Triste journée, aujourd'hui. Cérémonie funèbre pour Paul Hersant, le doyen de la communauté française de Seikusu. C'était devenu un proche ami ; après m'avoir aidé à m'installer et à prendre mes repères, lorsque je suis arrivé , il m'a ensuite introduit, si l'on peut dire, auprès de délicieuses créatures, peu farouches dès lors qu'on était parrainé. Mon seul regret est de ne pas lui avoir avoué, avant sa mort, que sa jeune épouse était une vraie perle, intimement aussi. Mais, pas envie de consoler la veuve joyeuse, ce soir.
L'église s'est vidée, ce soir. Le soleil descend à l'horizon, très éclairé encore. Hormis la journée particulière, j'aime ces moments, où la ville s'endort, où les bruits s'estompent. La bâtisse n'est ni entourée du brouhaha quotidien, ni perdue dans la campagne. Tout est équilibre, au contraire de mes aventures féminines, assez hétéroclites. Entre les chaudes lycéennes de Mishima, vraiment le feu au cul, et les grenouilles de bénitier qui crient « je jouis ! » dès que je frôle leur jupe, je songe, parfois, qu'une femme simple, à la présence plus assidue, embellirait mon quotidien, sans que Rome n'en sache rien.

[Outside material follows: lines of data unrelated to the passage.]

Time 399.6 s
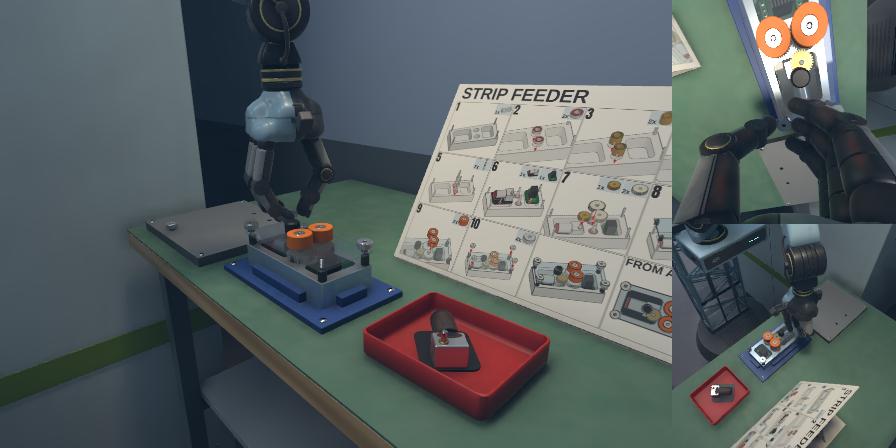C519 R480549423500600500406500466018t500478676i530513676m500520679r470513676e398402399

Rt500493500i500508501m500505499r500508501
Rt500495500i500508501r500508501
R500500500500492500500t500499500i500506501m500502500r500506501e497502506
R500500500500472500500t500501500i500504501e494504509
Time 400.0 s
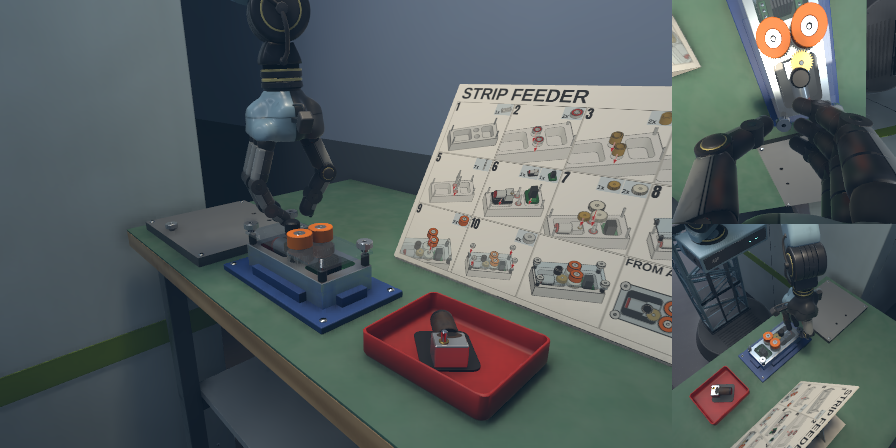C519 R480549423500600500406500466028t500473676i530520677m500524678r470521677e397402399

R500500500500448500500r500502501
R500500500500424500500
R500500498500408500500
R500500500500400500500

22 heures ont sonné, je ferme l'une des grandes portes, mais je remarque que sont restées allumées trois bougies, au pied de la statue de Sainte Rita. Je suis très attentif à cela, tout doit être éteint chaque soir. J'y cours, éteins ces dernières lueurs, me signe. Oui, la solitude, souvent à cette heure, me pèse, et ce ne sont pas les quelques lycéennes qui ont égayé mon lit, dans la sacristie, qui comblaient cette solitude. Pourtant, ce soir, un bruit me saisit, comme un flottement léger, suivi d'un choc sourd. Parfois, certains oiseaux se cachent dans les étages, peut-être eux...
Mais, en revenant vers la porte, je vois une masse au sol, un humain recroquevillé, sans doute le vieux Hironiko qui, certains soirs où le cafard lui a fait ingurgiter quelques bouteilles, cherche un dieu à qui se vouer, au moins pour la nuit. Combien de fois l'ai-je déjà relevé, porté ou plutôt traîné, pour l'allonger sur un banc jusqu'au lendemain ?

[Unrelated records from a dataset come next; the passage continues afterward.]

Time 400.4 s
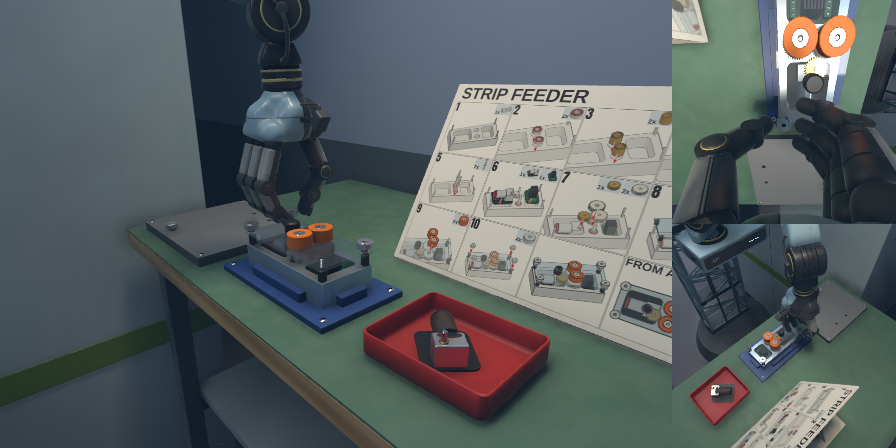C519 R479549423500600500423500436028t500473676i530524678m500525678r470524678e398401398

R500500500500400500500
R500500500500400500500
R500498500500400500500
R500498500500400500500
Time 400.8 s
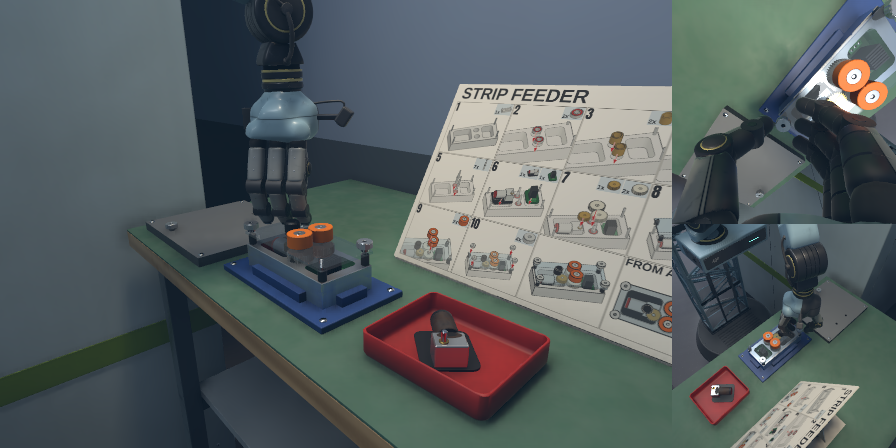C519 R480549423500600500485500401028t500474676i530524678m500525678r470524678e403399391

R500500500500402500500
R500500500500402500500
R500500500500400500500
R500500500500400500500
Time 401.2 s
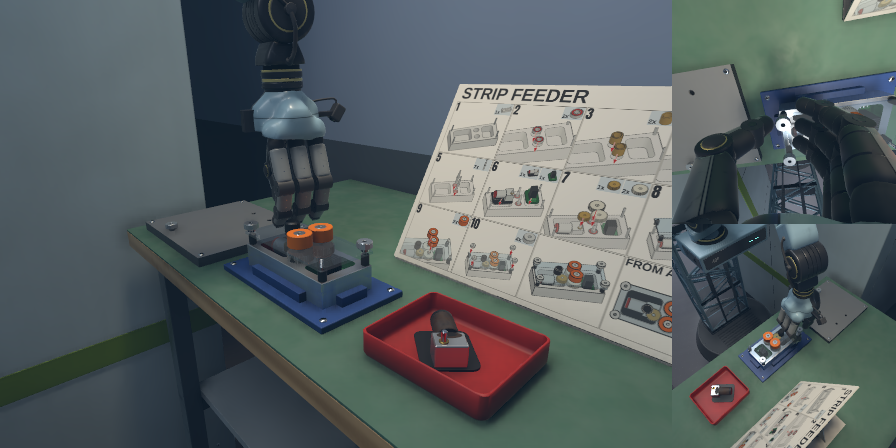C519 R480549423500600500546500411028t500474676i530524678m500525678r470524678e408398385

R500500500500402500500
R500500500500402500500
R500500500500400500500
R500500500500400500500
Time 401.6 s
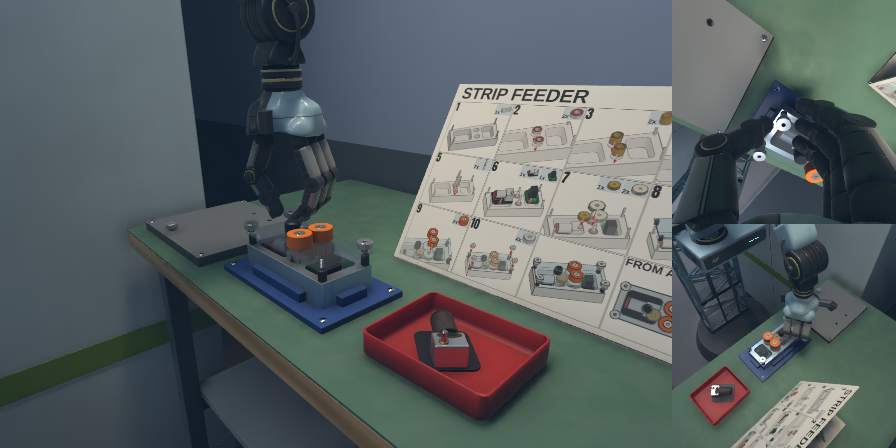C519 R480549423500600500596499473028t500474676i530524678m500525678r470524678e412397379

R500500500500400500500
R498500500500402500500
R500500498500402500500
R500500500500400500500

Mais, là, il ne porte pas sa tenue habituelle, grise et élimée. Plus j'approche, plus je réalise ma méprise. Une femme ! Une jeune femme ! Pieds nus. Accrochée, comme elle le peut, au battant de porte déjà fermé. Et je devine, sous le léger éclairage du porche, des habits trempés. Vite ! L'autre battant, je le ferme. Elle respire vite, elle semble à peine tenir debout.

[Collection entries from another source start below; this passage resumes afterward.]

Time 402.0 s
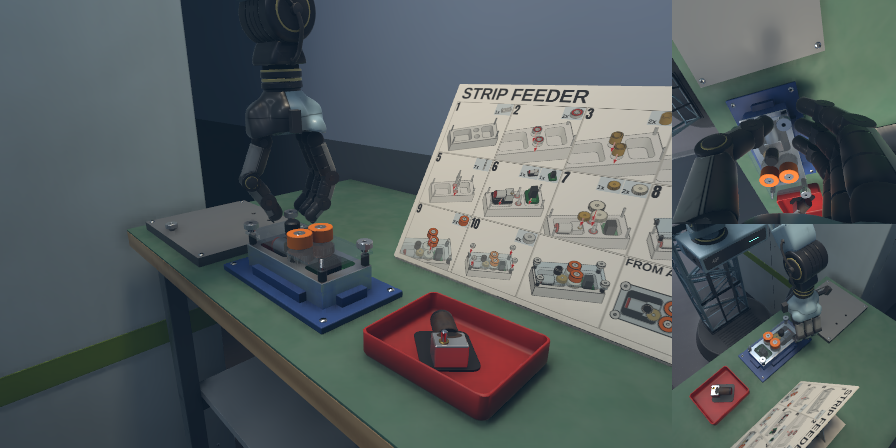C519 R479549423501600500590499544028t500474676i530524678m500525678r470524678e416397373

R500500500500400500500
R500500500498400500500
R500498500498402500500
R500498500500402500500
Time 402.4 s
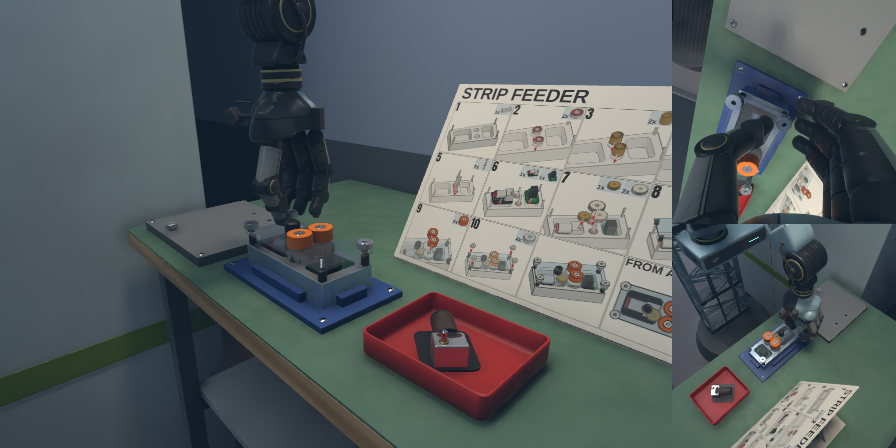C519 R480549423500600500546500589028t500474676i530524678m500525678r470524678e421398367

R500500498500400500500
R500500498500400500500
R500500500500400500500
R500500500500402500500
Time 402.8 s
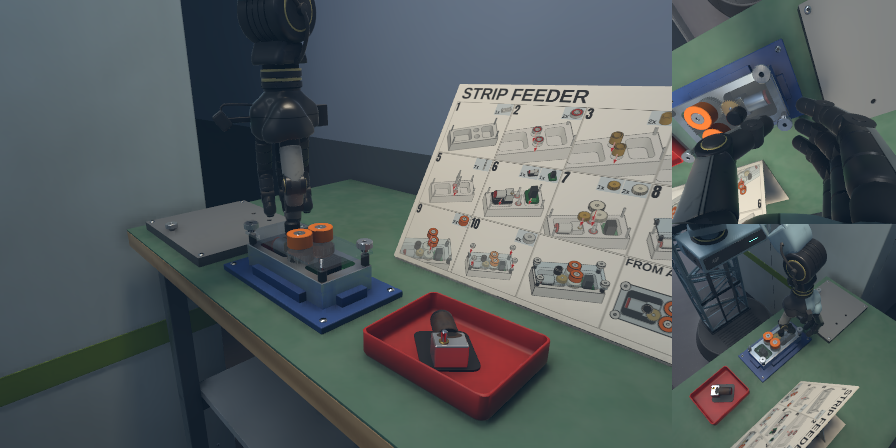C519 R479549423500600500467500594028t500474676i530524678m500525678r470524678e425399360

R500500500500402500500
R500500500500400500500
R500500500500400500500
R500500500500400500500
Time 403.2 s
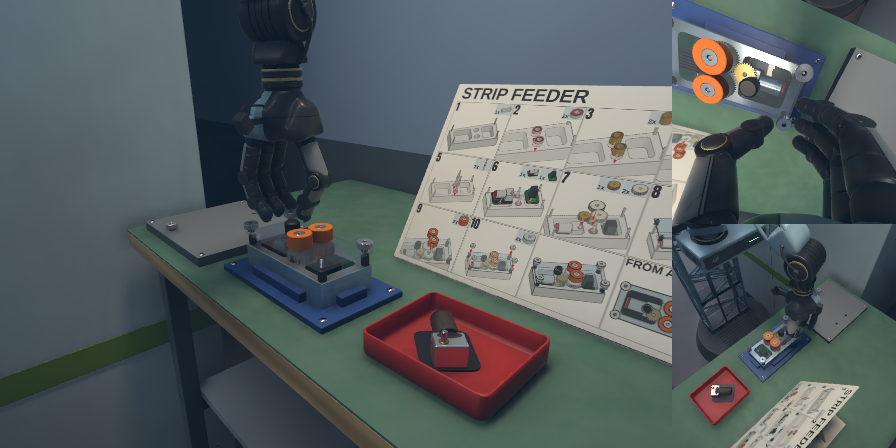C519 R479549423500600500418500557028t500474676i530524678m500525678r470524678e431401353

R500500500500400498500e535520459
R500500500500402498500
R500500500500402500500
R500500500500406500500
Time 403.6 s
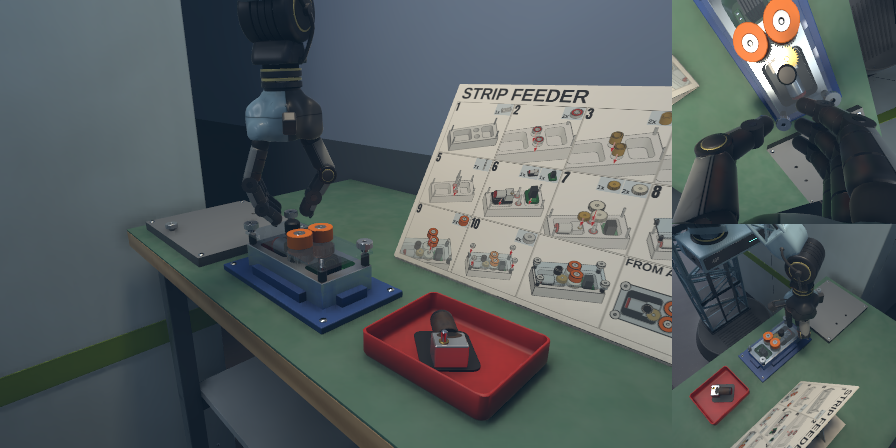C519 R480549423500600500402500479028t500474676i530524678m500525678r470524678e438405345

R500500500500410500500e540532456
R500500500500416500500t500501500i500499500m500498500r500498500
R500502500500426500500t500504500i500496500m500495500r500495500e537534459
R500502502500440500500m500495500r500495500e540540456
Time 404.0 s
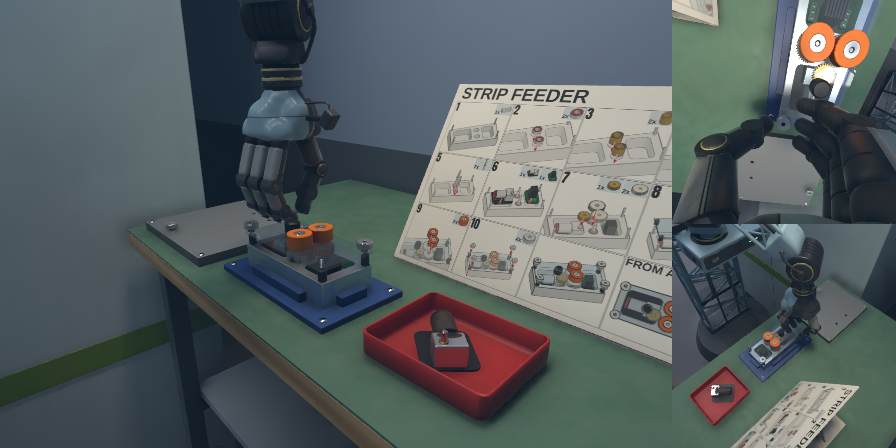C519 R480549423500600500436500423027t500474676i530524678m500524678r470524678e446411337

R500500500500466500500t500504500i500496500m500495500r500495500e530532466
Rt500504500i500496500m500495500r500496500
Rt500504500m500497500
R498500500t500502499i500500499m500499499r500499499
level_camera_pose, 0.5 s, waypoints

"Accrochez-vous à moi !", je prends son bras, le passant au dessus de mon épaule, la soulève, très légère, comme si elle n'avait pas mangé depuis un moment. Ses vêtements sont, en effet trempés, et mon sobre habit sacerdotal n'est pas vraiment étanche. Mais peu importe ! Je parviens à la porter jusqu'à la sacristie, la dépose sur le vieux canapé.
Elle tremble, elle est livide. Je remonte le chauffage. Je ne la connais pas, mais elle ne doit pas rester comme ça. Je prend vite deux serviettes restées au chaud sur la vieille cuisinière à bois, et lui en tamponne visage et cheveux. Elle n'est pas évanouie, mais semble sans réaction.
Je dois la sécher toute entière, je dégrafe le haut de sa robe, et, ô Dieu, oui je blasphème, mais ces seins, quels seins ! Une de ces paires de globes comme il doit en exister peu, une œuvre d'art de la Création. Ils sont humides sous le tissu ; sortant de ma béatitude, je les essuie aussi, son dos ensuite. La robe est à sa taille, il faut que je continue, pour vraiment la sécher. Mais ai-je le droit ?
"Oh Dieu, je ne fais qu'oeuvre de charité", et, soulevant ses fesses du canapé, je fais glisser la longue robe trempée, jusqu'au sol. Eh ben, je vais de merveilleuses découvertes en délicieuses découvertes!